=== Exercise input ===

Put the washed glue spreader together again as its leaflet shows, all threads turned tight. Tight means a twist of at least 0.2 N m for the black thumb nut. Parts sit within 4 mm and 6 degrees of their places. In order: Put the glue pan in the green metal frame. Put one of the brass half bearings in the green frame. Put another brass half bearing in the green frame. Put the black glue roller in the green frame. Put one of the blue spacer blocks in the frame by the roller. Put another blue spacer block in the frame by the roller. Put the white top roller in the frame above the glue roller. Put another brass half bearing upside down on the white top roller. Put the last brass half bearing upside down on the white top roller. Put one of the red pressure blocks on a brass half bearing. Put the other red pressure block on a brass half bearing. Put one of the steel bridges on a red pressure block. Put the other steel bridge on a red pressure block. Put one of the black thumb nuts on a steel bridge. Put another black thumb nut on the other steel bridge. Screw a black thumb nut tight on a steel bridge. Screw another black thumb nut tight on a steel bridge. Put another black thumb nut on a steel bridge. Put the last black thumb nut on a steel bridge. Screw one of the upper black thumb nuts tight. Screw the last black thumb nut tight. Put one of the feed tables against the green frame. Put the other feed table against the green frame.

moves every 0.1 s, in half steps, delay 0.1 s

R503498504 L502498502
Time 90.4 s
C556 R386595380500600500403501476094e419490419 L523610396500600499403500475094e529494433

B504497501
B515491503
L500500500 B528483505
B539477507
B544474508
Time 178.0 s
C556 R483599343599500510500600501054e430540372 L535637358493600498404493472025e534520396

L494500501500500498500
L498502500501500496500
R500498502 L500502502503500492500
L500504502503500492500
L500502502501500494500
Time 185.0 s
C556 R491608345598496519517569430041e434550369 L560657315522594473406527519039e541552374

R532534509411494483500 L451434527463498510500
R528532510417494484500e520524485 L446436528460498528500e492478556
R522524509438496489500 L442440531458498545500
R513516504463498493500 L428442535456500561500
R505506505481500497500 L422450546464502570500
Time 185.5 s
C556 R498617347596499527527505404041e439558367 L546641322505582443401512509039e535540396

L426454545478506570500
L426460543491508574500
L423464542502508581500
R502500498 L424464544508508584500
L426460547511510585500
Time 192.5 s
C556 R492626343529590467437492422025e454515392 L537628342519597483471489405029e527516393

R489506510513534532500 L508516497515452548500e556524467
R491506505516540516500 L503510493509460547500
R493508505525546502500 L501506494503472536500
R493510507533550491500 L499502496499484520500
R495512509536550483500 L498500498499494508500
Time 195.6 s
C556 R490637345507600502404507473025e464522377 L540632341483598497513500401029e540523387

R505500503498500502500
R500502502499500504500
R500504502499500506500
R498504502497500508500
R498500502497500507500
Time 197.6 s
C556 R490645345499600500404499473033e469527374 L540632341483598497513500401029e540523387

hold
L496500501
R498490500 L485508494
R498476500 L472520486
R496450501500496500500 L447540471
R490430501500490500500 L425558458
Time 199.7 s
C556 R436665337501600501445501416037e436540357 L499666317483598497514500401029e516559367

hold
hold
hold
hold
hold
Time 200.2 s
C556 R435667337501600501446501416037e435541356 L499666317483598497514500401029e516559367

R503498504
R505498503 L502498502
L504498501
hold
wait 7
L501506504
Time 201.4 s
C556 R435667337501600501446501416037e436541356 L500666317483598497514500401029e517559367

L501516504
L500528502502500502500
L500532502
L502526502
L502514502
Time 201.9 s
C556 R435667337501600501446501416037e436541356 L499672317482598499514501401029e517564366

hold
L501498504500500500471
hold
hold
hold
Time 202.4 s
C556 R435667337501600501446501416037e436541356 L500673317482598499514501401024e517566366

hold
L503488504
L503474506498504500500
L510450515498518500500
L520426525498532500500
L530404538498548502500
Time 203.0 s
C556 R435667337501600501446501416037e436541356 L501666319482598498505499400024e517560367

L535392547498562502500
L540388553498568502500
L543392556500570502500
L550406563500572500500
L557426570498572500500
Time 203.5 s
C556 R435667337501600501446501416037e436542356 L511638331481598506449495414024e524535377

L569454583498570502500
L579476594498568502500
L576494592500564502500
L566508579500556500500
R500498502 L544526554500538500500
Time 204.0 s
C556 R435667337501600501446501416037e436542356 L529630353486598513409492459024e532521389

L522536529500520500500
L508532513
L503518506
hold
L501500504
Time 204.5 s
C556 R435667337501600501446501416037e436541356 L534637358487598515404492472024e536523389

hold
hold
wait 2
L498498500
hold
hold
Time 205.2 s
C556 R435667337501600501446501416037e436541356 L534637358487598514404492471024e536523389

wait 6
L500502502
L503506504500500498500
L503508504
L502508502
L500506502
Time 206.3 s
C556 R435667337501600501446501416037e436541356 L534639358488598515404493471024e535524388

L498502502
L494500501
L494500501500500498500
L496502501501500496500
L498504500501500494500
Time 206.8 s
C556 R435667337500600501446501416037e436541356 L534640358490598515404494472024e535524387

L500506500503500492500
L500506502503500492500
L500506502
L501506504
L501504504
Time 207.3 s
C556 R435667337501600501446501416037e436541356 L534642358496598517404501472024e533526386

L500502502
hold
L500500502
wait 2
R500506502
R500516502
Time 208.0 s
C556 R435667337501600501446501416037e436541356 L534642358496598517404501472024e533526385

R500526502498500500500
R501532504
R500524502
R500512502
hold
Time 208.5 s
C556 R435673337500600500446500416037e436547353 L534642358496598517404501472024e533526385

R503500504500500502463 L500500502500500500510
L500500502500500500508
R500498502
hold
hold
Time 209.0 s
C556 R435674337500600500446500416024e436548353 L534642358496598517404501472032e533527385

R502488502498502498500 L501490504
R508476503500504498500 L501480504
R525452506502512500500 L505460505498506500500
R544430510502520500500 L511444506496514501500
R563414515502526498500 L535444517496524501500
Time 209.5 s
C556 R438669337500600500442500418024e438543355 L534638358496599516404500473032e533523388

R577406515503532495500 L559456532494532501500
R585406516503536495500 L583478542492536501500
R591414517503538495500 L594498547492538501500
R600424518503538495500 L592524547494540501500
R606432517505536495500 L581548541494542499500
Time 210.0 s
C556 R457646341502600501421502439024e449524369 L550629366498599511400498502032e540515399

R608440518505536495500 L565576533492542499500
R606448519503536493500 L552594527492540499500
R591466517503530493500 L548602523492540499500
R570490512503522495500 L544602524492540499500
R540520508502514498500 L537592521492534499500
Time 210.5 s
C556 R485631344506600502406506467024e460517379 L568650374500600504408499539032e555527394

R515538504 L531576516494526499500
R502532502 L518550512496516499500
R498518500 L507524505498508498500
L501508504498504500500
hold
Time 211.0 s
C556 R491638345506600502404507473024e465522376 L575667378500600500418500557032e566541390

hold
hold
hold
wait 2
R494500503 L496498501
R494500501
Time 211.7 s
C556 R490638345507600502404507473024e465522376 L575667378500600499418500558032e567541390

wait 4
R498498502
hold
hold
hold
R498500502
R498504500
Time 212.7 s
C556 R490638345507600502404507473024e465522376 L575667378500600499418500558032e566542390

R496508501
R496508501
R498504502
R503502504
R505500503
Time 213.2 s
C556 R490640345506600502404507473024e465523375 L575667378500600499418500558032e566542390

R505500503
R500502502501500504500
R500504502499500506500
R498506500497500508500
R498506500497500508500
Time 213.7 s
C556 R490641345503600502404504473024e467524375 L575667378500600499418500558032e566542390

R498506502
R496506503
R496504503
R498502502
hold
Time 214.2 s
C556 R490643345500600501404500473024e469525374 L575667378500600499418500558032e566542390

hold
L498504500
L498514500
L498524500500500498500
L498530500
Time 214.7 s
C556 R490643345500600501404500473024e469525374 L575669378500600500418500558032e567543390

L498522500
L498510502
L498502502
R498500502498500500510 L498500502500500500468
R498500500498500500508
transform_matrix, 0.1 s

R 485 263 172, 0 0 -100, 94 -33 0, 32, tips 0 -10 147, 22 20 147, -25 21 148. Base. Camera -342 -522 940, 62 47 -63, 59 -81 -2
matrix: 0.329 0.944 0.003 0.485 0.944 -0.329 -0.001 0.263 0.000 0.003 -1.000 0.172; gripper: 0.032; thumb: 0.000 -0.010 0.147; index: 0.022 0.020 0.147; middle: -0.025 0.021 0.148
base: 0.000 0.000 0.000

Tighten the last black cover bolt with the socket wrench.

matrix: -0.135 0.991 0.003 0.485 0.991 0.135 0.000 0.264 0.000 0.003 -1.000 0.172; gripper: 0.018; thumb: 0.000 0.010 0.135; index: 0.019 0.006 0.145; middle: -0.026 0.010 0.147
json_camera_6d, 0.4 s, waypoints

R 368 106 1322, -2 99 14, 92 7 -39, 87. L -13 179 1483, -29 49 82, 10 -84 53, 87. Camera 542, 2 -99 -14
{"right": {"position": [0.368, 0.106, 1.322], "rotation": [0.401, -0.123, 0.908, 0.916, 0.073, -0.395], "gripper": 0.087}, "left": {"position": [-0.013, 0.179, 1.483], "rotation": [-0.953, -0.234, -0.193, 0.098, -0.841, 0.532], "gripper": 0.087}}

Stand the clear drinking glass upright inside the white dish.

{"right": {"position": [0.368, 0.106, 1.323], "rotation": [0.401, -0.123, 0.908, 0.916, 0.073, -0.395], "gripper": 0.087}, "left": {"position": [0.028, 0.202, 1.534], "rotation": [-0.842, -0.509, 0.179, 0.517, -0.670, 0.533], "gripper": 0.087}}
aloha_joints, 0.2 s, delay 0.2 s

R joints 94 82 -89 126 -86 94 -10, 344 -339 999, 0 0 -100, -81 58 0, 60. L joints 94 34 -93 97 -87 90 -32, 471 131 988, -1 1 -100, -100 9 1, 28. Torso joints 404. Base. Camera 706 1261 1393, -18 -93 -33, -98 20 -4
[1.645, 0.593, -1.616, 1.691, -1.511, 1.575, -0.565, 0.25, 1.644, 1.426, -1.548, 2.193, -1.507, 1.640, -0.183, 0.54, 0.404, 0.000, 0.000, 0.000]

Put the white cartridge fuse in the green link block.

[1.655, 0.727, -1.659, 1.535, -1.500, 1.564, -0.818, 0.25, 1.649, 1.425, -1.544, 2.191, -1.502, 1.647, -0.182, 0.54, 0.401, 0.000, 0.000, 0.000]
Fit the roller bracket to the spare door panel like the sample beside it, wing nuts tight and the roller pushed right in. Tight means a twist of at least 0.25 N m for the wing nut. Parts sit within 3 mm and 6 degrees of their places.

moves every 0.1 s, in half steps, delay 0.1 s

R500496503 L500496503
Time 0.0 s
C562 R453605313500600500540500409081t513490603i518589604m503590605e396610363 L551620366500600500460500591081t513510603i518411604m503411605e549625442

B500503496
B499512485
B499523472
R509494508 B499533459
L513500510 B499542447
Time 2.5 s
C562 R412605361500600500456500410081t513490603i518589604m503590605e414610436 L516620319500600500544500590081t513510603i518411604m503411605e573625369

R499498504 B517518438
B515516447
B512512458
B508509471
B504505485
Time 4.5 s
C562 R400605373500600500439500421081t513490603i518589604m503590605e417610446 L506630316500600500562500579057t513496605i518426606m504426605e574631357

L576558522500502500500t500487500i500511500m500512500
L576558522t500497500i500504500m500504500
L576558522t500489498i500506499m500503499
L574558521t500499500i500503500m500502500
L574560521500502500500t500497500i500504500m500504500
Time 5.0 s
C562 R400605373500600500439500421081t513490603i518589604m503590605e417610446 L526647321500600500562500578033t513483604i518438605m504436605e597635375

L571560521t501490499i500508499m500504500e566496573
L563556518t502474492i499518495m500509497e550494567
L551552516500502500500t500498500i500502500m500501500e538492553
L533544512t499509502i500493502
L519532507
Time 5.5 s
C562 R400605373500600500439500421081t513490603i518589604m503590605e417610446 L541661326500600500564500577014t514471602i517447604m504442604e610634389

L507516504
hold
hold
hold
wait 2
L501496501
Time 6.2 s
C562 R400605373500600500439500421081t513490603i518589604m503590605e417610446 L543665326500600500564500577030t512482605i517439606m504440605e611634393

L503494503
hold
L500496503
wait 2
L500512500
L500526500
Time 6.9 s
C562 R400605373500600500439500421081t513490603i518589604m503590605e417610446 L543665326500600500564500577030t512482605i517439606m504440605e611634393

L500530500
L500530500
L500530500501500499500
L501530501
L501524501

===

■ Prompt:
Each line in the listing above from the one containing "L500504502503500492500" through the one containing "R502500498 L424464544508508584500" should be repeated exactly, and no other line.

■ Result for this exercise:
L500504502503500492500
L500502502501500494500
Time 185.0 s
C556 R491608345598496519517569430041e434550369 L560657315522594473406527519039e541552374

R532534509411494483500 L451434527463498510500
R528532510417494484500e520524485 L446436528460498528500e492478556
R522524509438496489500 L442440531458498545500
R513516504463498493500 L428442535456500561500
R505506505481500497500 L422450546464502570500
Time 185.5 s
C556 R498617347596499527527505404041e439558367 L546641322505582443401512509039e535540396

L426454545478506570500
L426460543491508574500
L423464542502508581500
R502500498 L424464544508508584500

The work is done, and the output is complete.